IOC summit: Constructive, but insufficient, NADOs say

Photo: Richard Masoner/Flickr

Photo: Richard Masoner/Flickr


By Play the Game
"Troubling ommissions” overshadowed positive aspects of IOC summit, says NADOs member organisation.

This weekend’s IOC summit and its following declaration had “positive aspects”, says the Institute of National Anti-Doping Agencies (iNADO) in a press release, but these aspects were “overshadowed by several troubling omissions”, says the member organisations of national anti-doping agencies.

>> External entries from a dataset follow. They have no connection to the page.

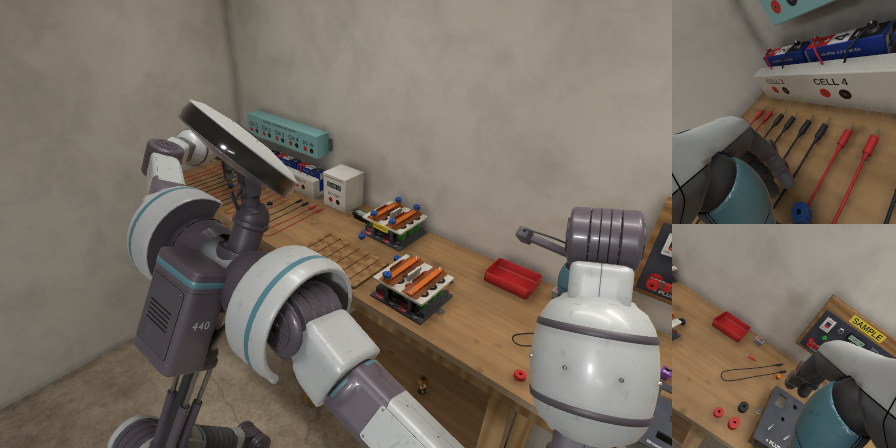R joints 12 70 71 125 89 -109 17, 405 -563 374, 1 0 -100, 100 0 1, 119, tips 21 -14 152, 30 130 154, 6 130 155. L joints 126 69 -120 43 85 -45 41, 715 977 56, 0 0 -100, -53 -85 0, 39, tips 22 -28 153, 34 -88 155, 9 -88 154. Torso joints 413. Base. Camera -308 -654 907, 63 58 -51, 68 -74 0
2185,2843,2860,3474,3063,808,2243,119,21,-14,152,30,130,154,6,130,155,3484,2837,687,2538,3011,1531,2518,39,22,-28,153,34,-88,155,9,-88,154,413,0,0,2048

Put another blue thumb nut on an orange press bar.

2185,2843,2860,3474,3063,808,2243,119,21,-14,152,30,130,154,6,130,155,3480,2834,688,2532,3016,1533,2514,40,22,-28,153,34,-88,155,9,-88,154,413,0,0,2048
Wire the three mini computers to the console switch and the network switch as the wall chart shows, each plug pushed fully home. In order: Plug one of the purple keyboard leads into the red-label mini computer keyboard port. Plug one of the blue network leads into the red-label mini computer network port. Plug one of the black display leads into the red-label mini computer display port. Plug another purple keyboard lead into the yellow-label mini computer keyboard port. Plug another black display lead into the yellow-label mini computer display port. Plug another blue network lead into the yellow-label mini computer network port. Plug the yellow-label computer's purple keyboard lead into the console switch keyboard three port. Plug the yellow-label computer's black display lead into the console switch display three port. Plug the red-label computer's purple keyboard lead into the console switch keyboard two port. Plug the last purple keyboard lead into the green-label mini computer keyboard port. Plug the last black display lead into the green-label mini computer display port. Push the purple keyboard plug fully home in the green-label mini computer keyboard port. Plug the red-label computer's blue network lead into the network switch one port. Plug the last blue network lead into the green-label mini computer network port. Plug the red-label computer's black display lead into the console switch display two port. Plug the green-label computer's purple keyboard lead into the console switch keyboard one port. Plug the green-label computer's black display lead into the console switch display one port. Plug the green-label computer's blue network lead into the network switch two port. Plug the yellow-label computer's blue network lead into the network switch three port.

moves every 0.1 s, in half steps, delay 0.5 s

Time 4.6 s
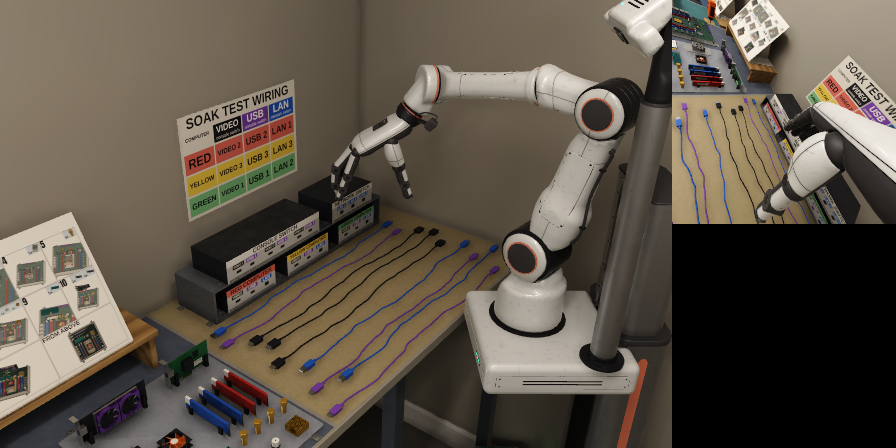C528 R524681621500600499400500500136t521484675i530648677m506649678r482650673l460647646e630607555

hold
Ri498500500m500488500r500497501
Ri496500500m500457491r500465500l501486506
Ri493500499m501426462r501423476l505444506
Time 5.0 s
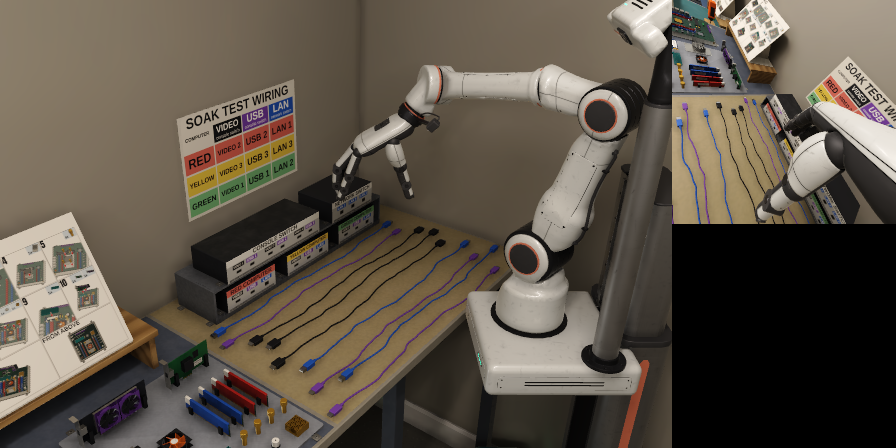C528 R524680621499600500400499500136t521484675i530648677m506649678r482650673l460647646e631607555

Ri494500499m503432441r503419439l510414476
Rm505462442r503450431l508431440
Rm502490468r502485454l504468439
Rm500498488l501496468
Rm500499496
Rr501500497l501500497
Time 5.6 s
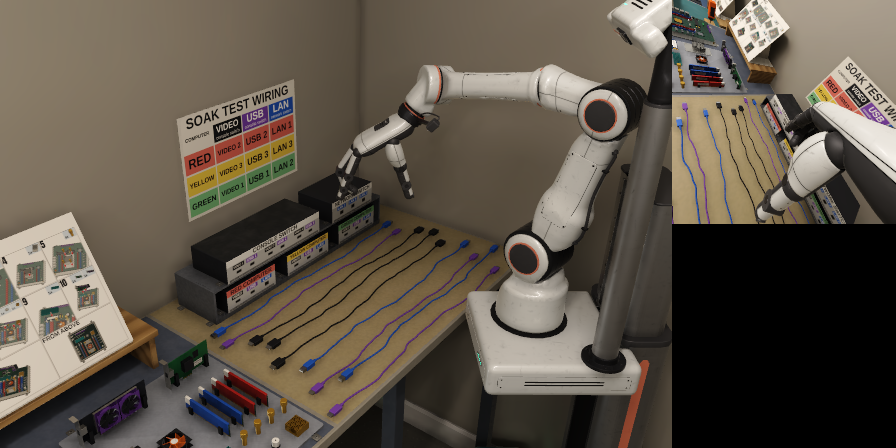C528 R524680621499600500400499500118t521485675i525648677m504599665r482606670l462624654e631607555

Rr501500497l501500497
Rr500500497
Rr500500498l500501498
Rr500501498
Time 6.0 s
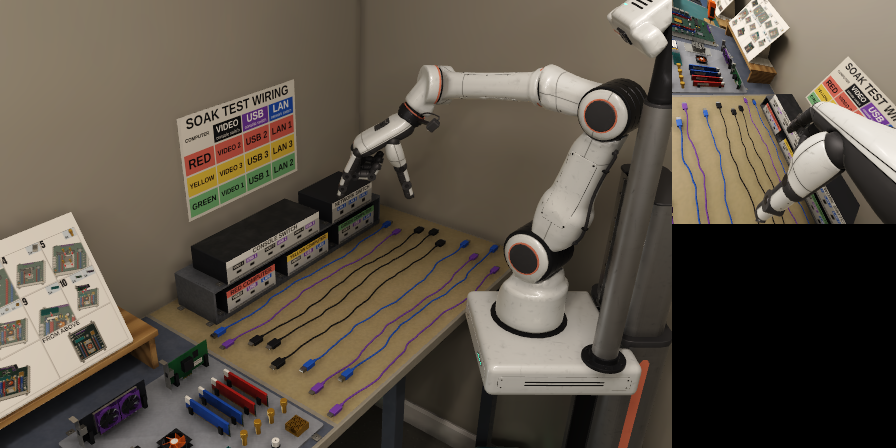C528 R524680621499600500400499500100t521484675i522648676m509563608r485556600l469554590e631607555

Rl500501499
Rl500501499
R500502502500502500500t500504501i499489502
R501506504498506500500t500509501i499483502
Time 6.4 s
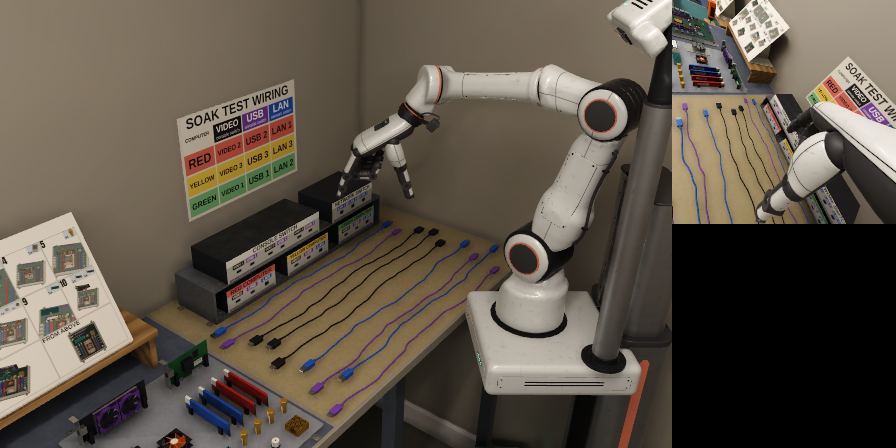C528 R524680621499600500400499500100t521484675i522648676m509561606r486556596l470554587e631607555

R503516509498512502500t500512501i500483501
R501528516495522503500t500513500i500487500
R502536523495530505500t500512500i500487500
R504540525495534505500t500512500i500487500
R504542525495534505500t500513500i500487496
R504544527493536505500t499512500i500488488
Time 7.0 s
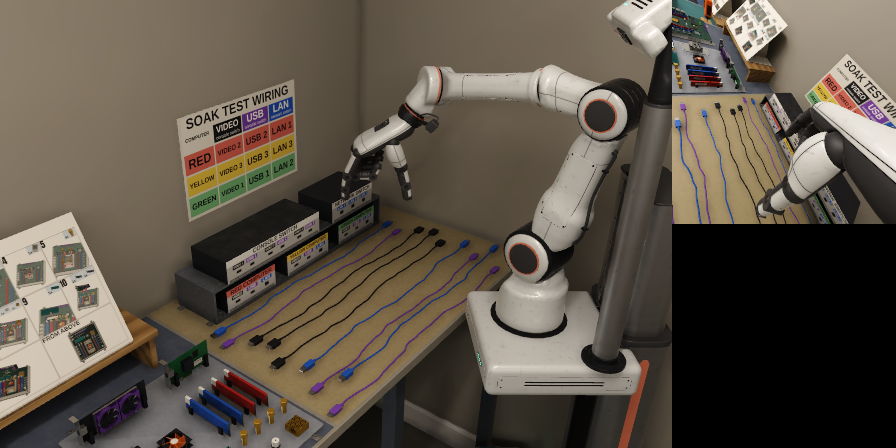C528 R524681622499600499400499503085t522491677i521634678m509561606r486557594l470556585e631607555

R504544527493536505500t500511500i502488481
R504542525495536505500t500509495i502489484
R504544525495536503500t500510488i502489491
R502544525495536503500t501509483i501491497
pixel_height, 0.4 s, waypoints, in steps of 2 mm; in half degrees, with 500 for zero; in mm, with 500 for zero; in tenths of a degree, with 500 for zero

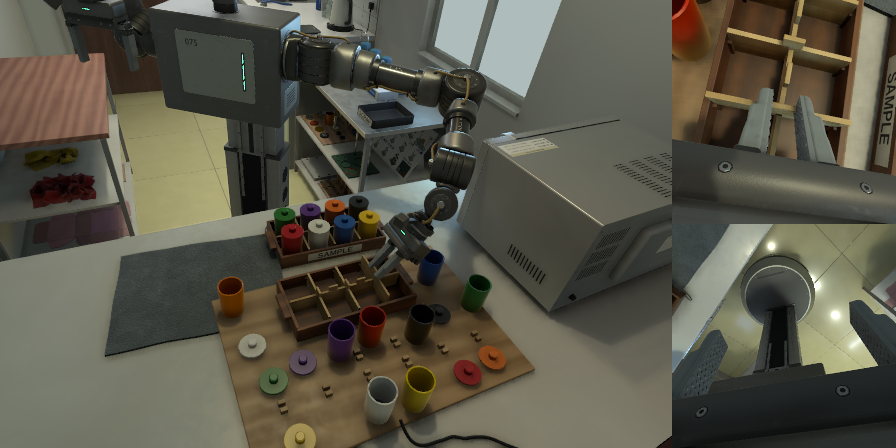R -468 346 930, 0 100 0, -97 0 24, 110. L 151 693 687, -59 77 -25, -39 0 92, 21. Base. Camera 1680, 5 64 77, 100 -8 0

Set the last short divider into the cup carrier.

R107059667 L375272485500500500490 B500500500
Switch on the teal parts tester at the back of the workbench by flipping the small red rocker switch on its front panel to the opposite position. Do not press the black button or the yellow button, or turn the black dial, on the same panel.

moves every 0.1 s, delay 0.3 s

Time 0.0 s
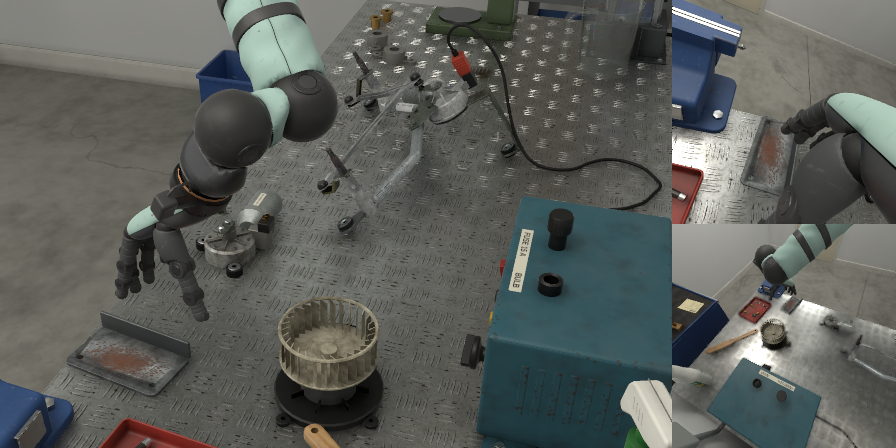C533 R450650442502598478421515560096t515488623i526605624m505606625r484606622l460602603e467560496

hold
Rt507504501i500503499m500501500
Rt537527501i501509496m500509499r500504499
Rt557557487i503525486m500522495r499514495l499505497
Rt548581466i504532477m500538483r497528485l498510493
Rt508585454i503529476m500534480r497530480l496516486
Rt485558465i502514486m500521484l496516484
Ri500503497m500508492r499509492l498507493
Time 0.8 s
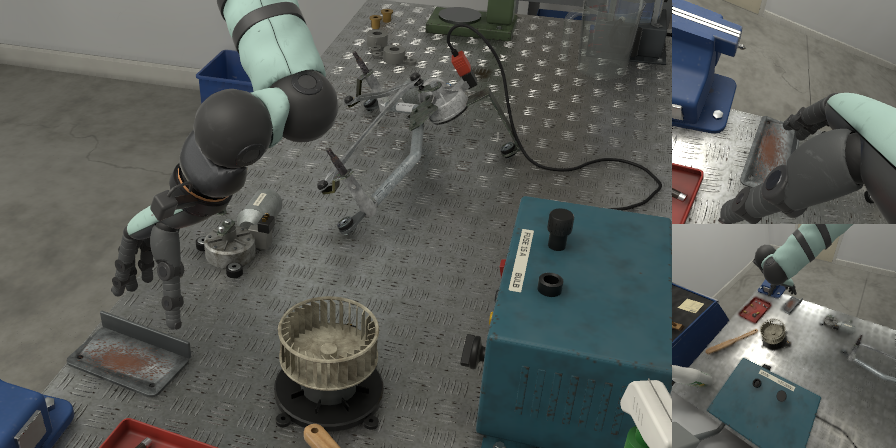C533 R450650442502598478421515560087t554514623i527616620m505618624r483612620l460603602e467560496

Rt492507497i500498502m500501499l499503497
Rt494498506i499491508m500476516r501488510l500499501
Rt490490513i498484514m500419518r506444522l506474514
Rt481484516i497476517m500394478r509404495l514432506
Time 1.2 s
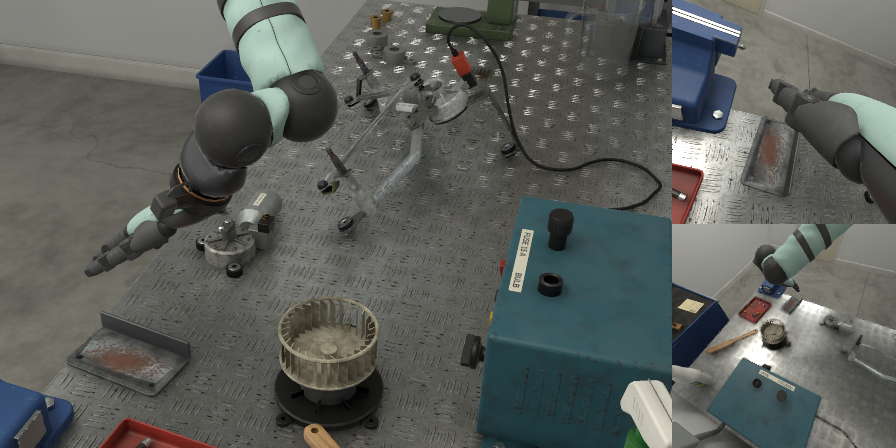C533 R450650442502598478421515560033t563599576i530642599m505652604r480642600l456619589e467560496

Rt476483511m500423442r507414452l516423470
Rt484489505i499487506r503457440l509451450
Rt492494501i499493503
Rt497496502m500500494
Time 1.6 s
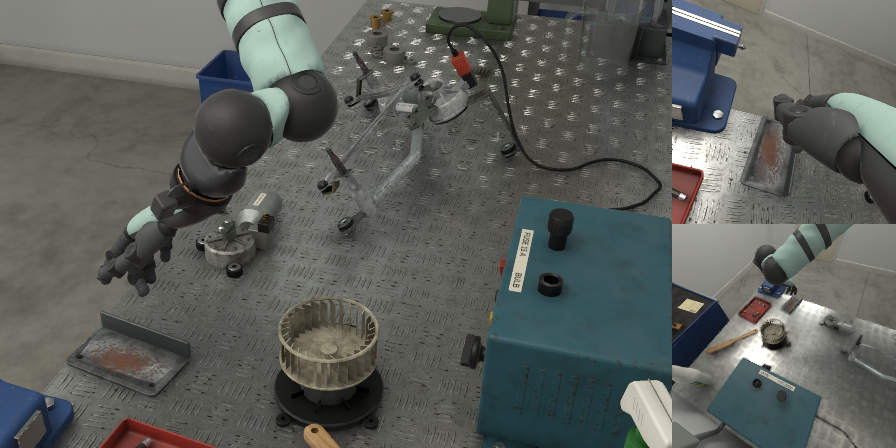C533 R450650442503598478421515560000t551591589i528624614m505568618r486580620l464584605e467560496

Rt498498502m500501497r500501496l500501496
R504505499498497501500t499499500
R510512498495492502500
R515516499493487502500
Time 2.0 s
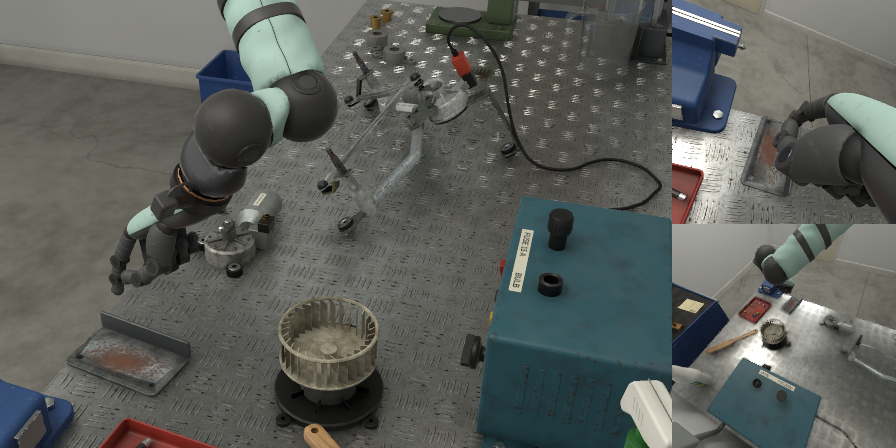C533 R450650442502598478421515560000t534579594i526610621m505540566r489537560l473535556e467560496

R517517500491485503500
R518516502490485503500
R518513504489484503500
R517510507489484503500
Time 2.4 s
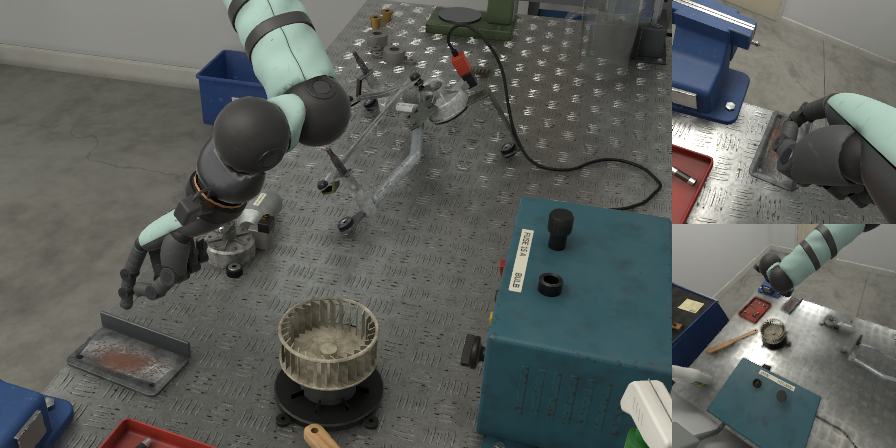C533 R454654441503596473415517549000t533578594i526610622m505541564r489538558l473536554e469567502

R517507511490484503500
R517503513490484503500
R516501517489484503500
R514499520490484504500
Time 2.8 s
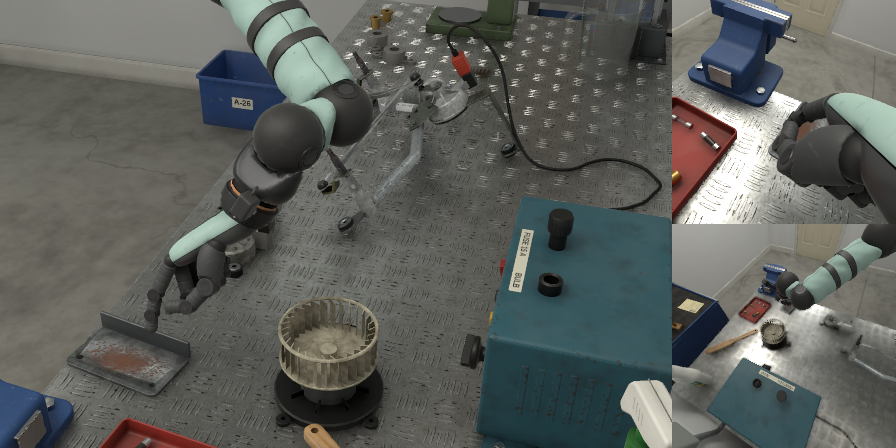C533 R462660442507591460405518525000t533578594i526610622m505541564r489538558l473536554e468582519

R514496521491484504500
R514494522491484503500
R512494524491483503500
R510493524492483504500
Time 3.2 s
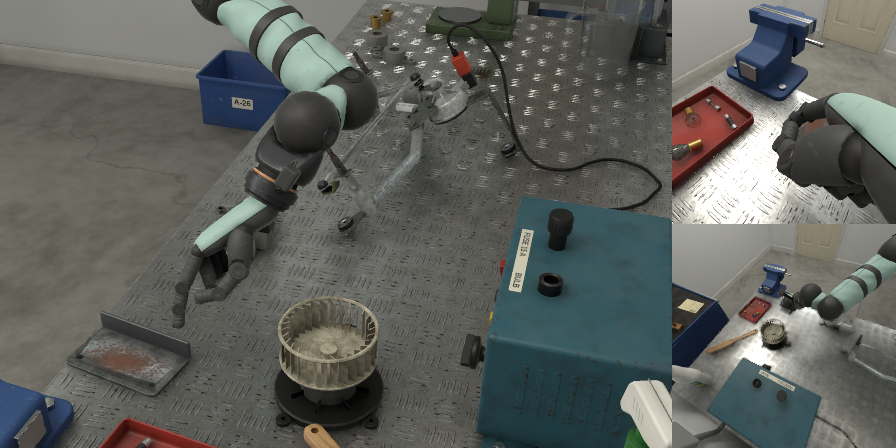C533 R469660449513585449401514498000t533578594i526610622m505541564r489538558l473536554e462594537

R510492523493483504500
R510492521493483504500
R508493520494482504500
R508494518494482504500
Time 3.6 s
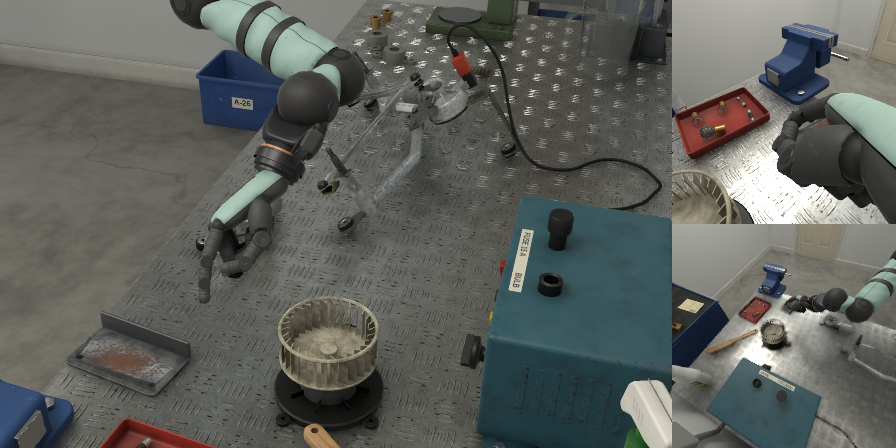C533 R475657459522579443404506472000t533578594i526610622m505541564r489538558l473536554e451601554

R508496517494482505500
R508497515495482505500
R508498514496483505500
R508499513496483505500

The IOC held its 5th Olympic Summit this weekend and concluded it by sending out a declaration with a list of recommendations for the international anti-doping agency WADA’s upcoming reform.

The IOC’s recommendations for WADA include more independence, harmonisation, transparency and good governance, increased security, financing and strengthening of governance.

But while iNADO finds the IOC recommendations constructive, they are “not sufficient” enough to live up to the IOC’s declared ambition of protecting clean athletes as an absolute priority, says the statement from iNADO.

“The International Olympic Committee’s track record since the release of the McLaren Report has only confounded the global anti-doping system. With this latest Declaration, the IOC only comes part way to restoring its credibility for the clean athletes of the world,” says Joseph de Pencier, CEO of iNADO.

INADO specifically points to the fact that the McLaren report and the doping scandal in Russian sport were not addressed in the declaration, neither were the cyber-attacks by Russian hacker group Fancy Bears.

“WADA welcomes all constructive proposals aimed at reinforcing clean sport,” said WADA president Sir Craig Reedie, in a statement. “Today’s Summit was one more stop on our road to strengthening WADA and the global anti-doping system.”   

“The recommendations that were put forward today will be considered along with others that we have received from stakeholders on such key topics as: WADA’s governance and funding model; consequences for non-compliance; investigations; and testing,” Reedie said.

WADA is holding a Foundation Board meeting on 20 November this year where the path to reform will be up for discussion.